Snow Characteristics
Snow Surface Conditions: 
Faceted Loose
Wind Crust
Melt-Freeze Crust
Damp
Snow Characteristics Comments: 

Snow surface conditions have been becoming more variable every day. The m/f crusts continue to get thicker on the SSE, S and SSW aspects with slope angles > 25 degrees. Wind affected terrain may be found in the the upper elevation exposed terrain, and especially close to ridgelines. Of note, in areas where there was once a thin (1 to 2 inch) wind crust, these wind slabs are now breaking down significantly, and they are becoming more friendly for riding as they decompose. Widespread SH and NSF development at all elevations and aspects besides the previously mentioned southerlies. And, on many of these southerly aspects facets are developing below the m/f crust, especially at the upper elevations. 

Uphill travel is slippery both on the old existing trails as well as when breaking trail in the surface facets; yet breaking trail is much easier than attempting to climb many of the old trails. 

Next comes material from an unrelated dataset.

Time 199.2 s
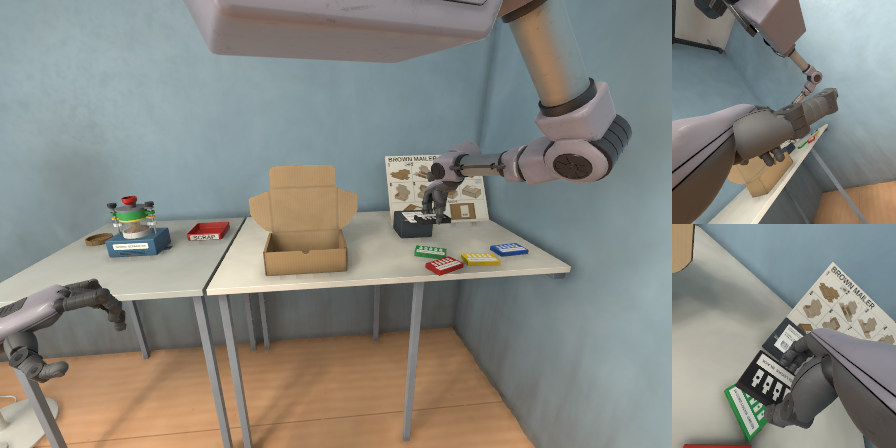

Of note: W and NW aspects traveled in above 9300 feet were begriming to sand box and become unsupportable in some locations. 

Red Flags
Red Flags: 
Poor Snowpack Structure
Avalanche Problem #1
Type: 
Persistent Weak Layer
Trend: 
Same
Problem #1 Comments: 

See above. All hasty pits indicated the slab is breaking down slightly in many locations, and along with this the basal facets appear to be still very loose and uncohesive in snowpacks with HS less than 1 meter. 

Avalanche Problem #2
Type: 
Loose Dry Snow
Trend: 
Increasing Danger
Problem #2 Comments: 

Surface sluffing was evdient on slopes with angles 35 degrees and greater, and these should be manageable as long as you are not in high consequence terrain. 

Danger appeared to ba a High Consequence Moderate.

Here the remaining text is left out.